- Developer: Radical Forge
- Publisher: Team17
- Engine: Unity
- Platforms: Nintendo Switch 2; PlayStation 5; Windows; Xbox Series X/S;
- Release: WW: Q3/Q4 2026;
- Genres: Casual, golf video game
- Modes: Single-player, multiplayer

= Golf With Your Friends 2 =

Upcoming casual golf video game

Golf With Your Friends 2 is an upcoming casual golf video game developed by Radical Forge and published by Team17. It is a sequel to Golf With Your Friends, and is set to be released on Windows, Nintendo Switch 2, PlayStation 5, and Xbox Series X/S in fall 2026.

==Gameplay==
Golf With Your Friends 2 will feature cross-platform play.

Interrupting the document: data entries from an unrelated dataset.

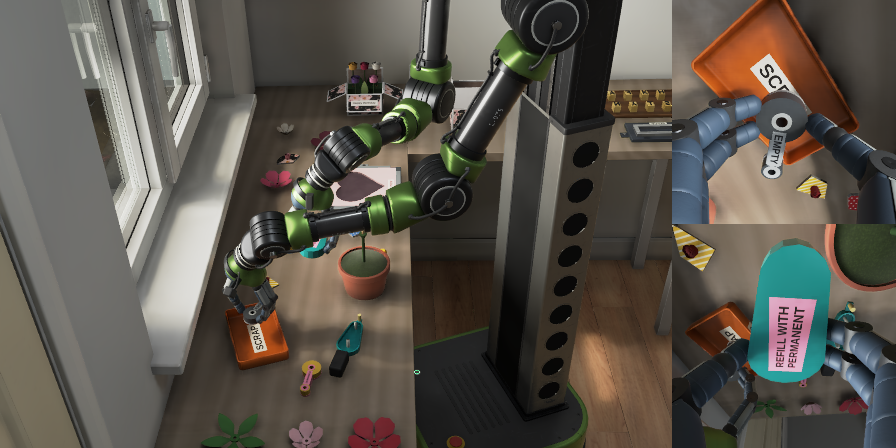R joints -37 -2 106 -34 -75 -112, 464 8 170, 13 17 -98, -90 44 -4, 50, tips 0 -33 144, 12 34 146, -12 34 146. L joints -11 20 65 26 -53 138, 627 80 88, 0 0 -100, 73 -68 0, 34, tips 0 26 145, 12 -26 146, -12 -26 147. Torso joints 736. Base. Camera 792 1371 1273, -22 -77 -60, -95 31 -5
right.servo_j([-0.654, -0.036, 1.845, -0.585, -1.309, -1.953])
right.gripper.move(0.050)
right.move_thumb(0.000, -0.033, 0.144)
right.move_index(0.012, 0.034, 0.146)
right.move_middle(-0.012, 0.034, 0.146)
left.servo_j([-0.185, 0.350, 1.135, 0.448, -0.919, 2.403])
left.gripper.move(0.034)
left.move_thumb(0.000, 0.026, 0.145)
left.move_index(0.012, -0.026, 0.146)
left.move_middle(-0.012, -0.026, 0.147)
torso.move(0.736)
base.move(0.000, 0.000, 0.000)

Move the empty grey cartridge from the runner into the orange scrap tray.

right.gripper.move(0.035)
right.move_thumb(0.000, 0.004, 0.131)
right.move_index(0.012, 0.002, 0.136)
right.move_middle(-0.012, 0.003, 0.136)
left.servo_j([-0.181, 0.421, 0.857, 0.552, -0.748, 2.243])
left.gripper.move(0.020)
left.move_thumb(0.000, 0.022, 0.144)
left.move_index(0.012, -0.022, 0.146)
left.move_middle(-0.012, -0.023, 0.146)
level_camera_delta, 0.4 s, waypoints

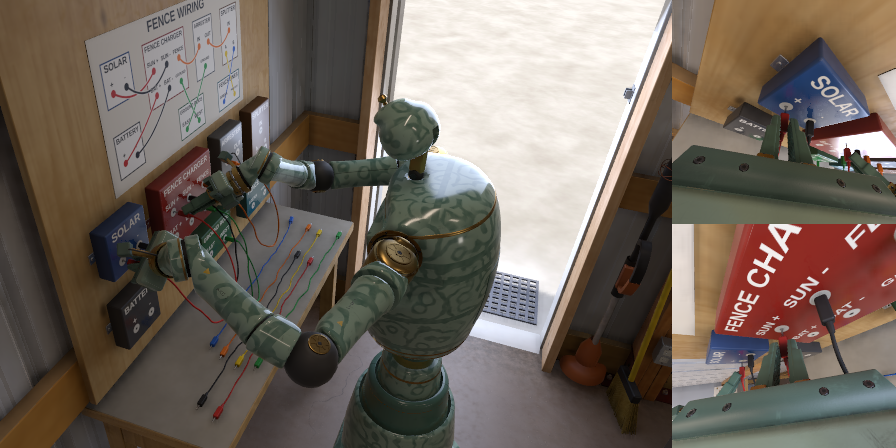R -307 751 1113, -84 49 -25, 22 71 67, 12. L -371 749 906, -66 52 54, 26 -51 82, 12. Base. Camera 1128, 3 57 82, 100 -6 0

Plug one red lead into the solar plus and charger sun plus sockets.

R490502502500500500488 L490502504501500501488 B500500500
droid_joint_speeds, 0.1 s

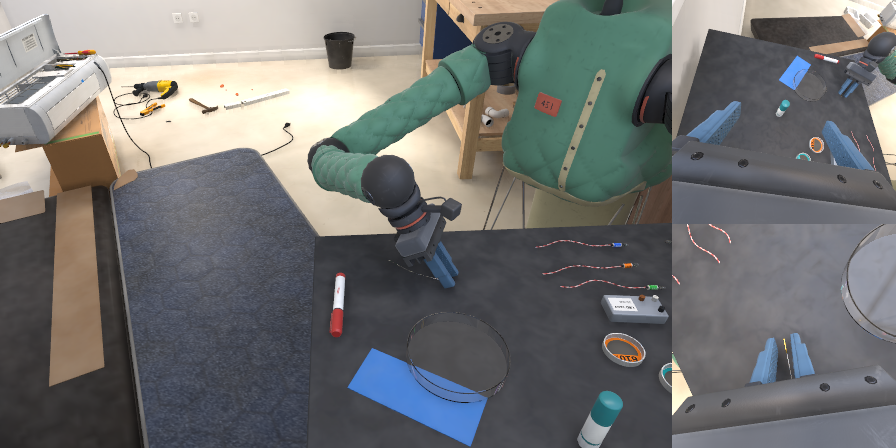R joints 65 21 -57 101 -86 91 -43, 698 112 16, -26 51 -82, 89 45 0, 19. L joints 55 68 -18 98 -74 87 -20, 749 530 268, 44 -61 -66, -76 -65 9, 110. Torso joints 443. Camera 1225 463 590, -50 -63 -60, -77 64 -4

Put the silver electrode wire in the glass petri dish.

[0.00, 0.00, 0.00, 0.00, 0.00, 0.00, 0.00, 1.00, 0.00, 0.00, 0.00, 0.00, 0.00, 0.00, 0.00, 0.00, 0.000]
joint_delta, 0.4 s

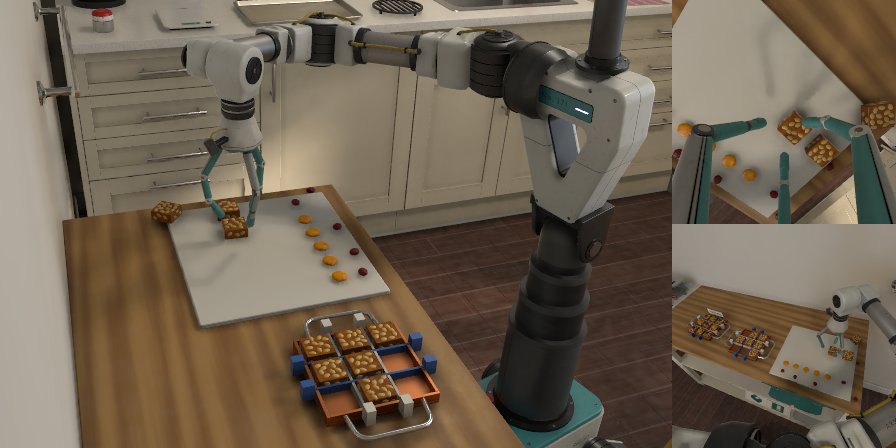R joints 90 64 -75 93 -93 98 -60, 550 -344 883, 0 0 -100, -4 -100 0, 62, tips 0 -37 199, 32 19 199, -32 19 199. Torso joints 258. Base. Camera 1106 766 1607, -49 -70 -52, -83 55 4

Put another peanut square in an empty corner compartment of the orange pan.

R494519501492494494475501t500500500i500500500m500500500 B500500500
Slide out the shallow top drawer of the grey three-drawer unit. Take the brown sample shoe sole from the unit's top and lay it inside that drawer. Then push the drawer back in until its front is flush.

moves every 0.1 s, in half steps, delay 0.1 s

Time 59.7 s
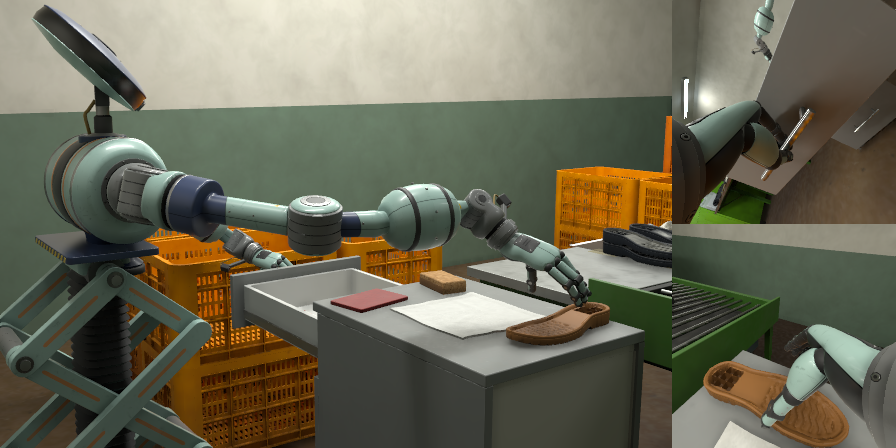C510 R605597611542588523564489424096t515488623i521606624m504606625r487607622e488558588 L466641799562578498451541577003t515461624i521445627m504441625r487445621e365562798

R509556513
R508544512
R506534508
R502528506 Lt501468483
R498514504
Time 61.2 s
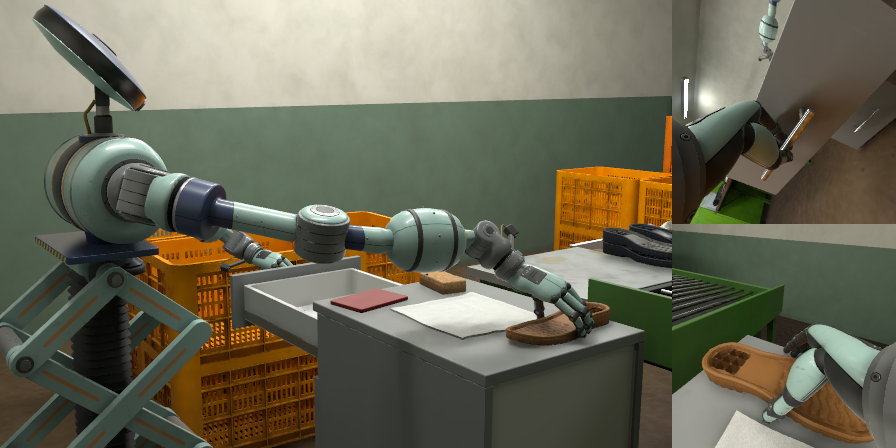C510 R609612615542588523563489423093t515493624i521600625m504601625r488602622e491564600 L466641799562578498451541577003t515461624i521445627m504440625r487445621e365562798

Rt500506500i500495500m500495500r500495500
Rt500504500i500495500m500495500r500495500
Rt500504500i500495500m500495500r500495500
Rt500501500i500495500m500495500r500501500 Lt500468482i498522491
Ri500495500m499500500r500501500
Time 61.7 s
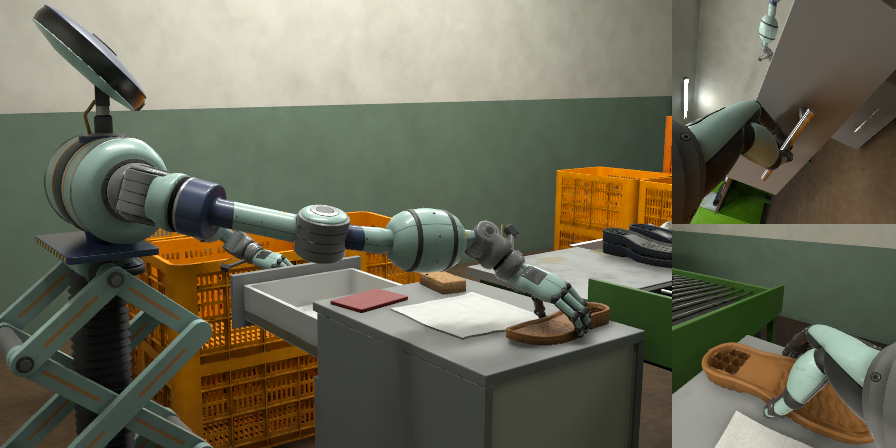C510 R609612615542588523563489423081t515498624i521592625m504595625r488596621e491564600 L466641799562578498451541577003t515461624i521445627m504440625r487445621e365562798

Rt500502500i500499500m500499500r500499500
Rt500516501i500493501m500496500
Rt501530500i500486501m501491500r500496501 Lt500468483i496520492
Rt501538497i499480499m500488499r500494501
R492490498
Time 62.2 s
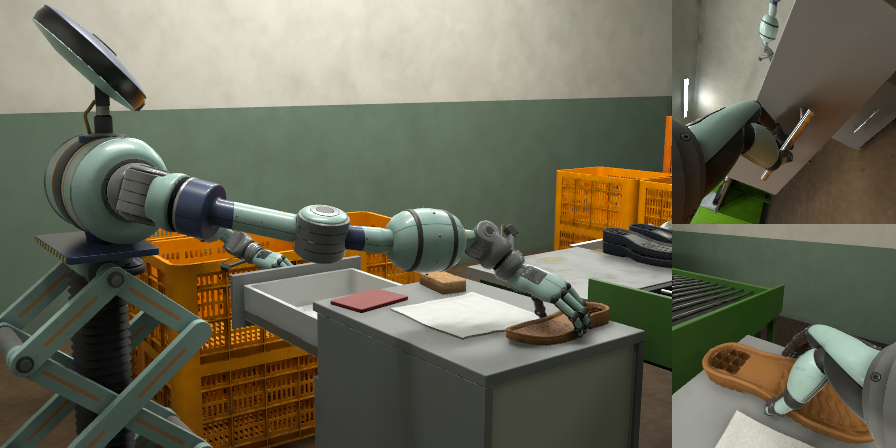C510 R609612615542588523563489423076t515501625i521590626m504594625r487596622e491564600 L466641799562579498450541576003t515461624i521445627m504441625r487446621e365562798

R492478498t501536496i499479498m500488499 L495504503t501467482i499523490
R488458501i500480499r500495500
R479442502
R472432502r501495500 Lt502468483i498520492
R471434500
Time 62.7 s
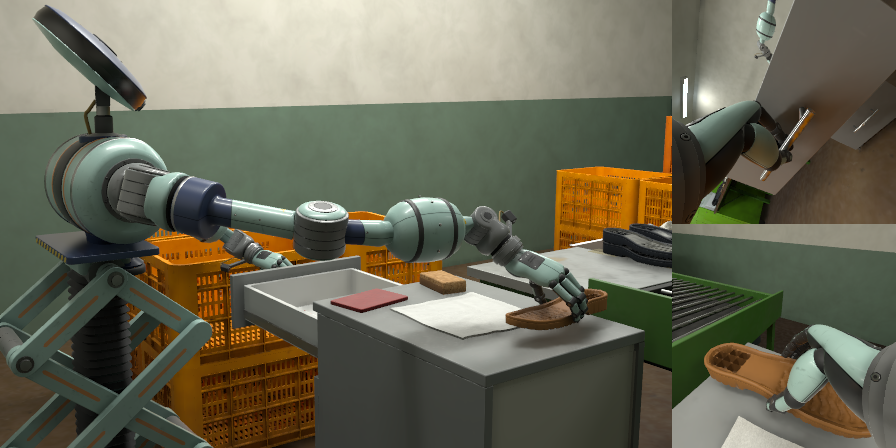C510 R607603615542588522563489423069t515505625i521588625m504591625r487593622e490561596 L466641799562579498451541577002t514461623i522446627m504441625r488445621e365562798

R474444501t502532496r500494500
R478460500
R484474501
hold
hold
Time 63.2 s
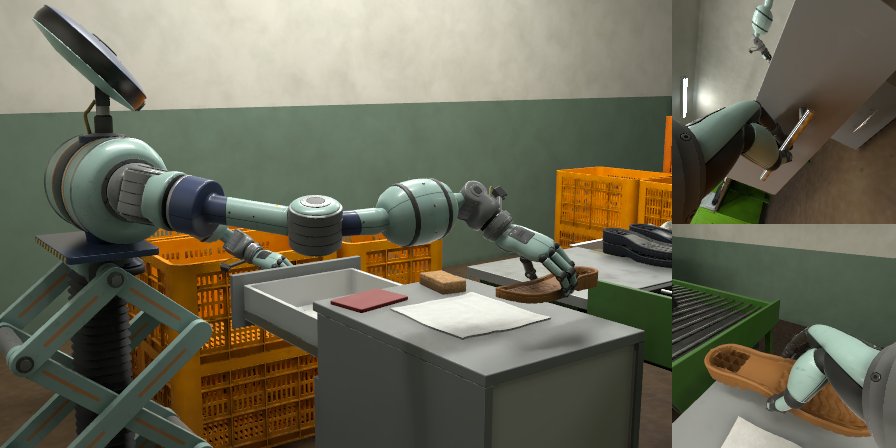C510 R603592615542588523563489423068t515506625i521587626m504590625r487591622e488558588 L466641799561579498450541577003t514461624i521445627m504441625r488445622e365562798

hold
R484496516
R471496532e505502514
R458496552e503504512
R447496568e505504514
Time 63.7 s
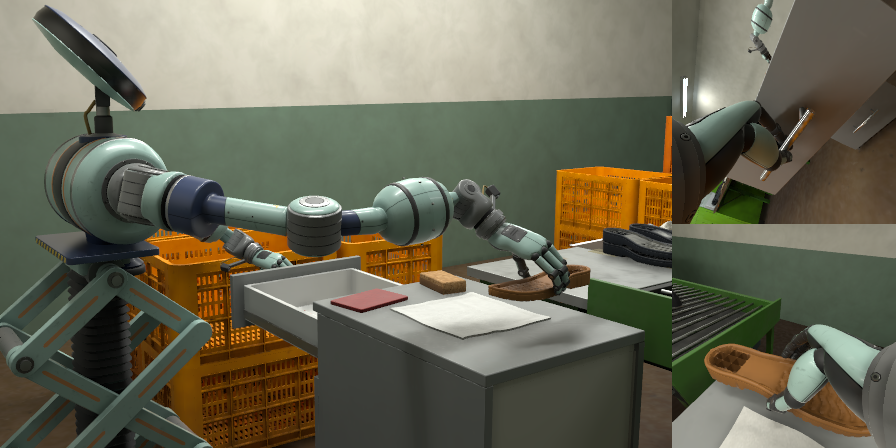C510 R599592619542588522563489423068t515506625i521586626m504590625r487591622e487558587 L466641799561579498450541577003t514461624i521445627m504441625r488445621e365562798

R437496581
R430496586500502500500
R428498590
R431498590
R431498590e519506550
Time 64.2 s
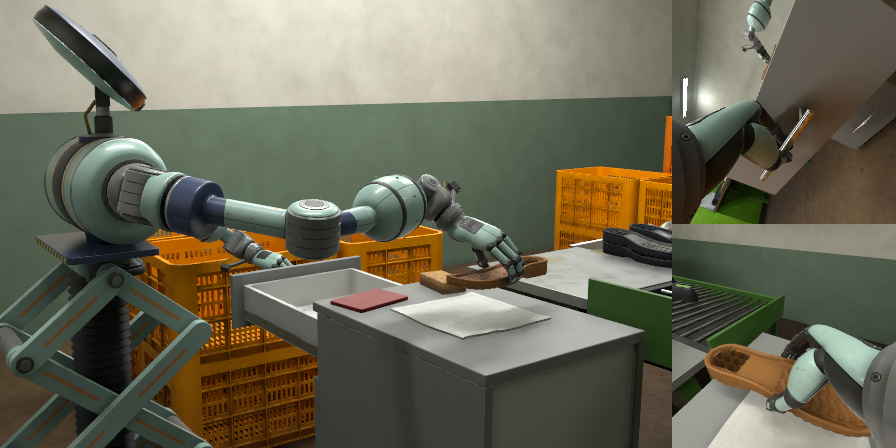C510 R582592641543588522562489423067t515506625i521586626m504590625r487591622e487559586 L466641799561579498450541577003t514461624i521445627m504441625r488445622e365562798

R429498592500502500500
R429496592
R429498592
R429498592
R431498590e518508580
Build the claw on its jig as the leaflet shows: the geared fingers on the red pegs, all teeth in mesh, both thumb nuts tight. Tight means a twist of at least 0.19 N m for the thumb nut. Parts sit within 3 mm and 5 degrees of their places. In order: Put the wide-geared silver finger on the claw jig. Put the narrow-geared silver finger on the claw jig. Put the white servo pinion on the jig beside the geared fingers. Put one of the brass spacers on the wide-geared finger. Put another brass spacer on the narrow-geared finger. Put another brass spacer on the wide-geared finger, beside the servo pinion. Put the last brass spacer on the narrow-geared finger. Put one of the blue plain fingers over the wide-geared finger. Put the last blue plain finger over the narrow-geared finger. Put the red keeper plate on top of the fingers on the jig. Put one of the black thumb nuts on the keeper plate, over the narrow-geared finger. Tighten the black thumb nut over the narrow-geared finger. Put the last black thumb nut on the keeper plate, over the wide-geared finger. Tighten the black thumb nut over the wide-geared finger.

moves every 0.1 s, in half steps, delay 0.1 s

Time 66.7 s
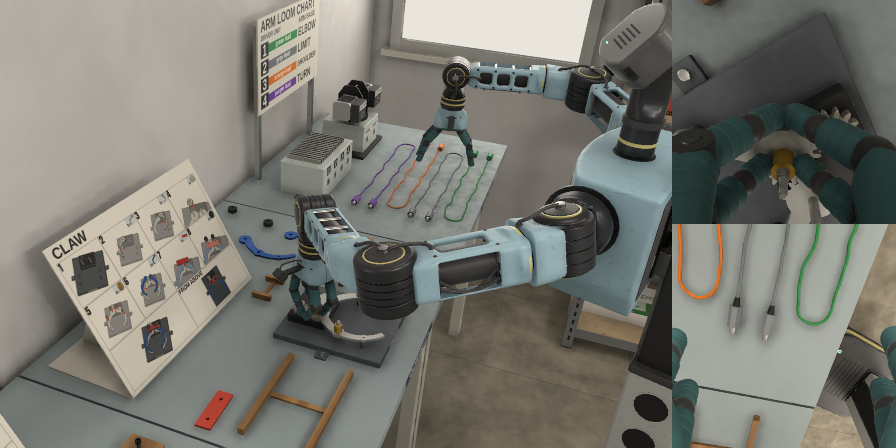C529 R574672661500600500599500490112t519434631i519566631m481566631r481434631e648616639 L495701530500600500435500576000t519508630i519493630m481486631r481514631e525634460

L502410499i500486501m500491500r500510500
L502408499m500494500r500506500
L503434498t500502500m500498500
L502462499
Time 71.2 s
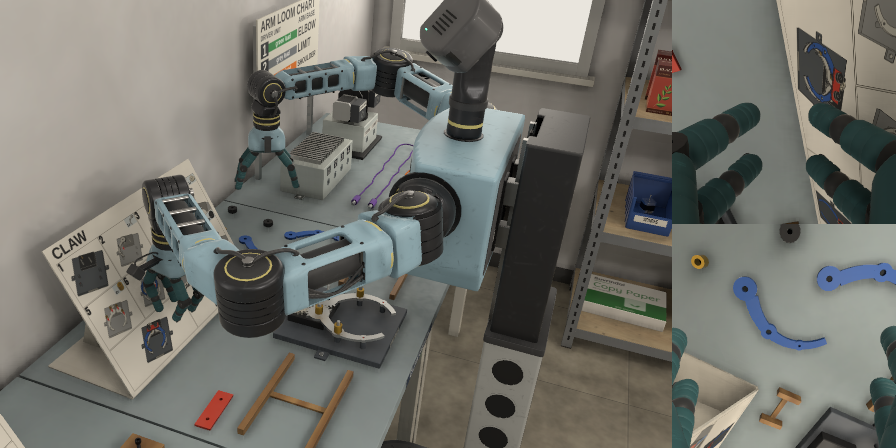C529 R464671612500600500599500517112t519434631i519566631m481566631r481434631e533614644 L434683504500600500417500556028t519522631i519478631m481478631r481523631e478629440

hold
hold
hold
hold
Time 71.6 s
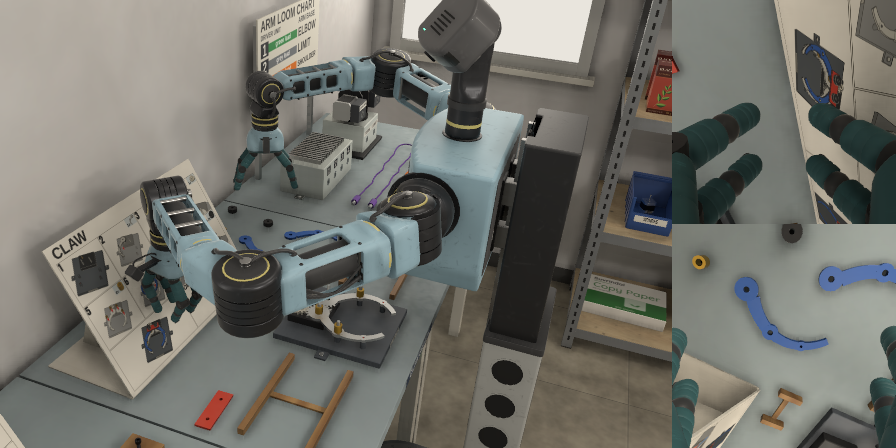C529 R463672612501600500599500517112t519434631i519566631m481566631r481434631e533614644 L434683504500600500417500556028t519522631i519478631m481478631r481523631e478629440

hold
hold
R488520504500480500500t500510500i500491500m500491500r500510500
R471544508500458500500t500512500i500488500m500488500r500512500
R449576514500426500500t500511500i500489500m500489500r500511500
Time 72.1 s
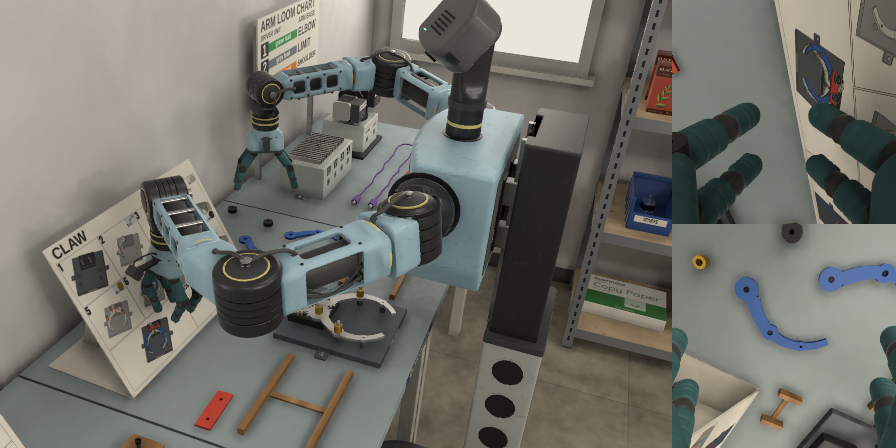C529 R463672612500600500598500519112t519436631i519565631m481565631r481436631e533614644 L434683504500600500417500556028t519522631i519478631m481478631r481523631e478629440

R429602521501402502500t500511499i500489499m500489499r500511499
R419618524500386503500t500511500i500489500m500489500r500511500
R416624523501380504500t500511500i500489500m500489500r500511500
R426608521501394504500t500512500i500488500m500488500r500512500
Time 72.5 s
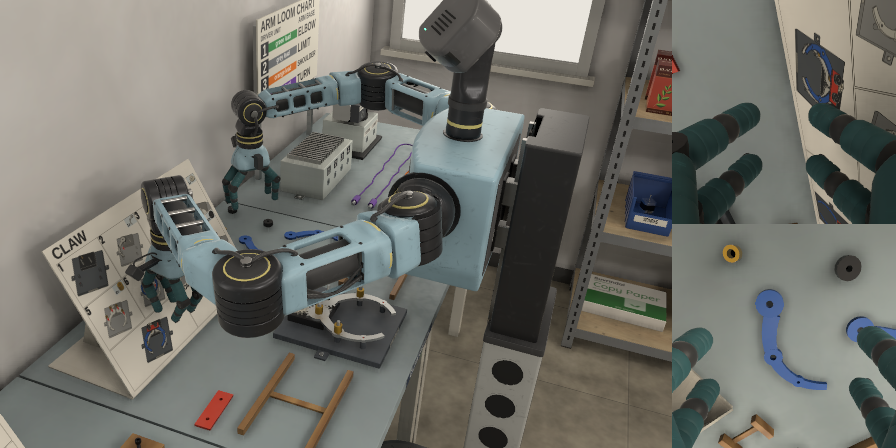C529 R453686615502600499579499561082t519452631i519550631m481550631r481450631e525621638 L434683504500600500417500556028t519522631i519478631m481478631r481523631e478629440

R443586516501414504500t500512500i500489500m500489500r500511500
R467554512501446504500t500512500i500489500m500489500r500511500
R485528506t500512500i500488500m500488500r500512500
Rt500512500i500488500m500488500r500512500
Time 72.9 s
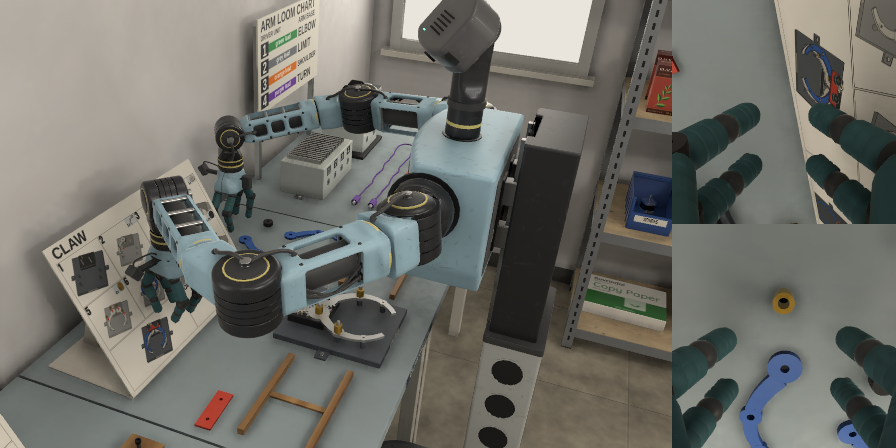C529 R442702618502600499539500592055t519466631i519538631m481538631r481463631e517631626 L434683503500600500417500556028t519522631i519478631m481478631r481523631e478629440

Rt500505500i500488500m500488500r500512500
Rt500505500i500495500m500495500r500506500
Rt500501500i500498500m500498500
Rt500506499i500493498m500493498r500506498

== Development and release ==
Golf With Your Friends 2 was announced in December 2024. The UK-based video game developer Radical Forge replaced Australian studio Blacklight Interactive, the developer of Golf With Your Friends, as the new developer, with Team17 returning to publish the game. The game was scheduled to be released via early access in 2025 for Windows. However, it was announced in July 2025 that the game would skip early access and fully release in 2026 on Windows and consoles. The game is due to be launched on Nintendo Switch 2, PlayStation 5, Windows and Xbox Series X/S in fall 2026.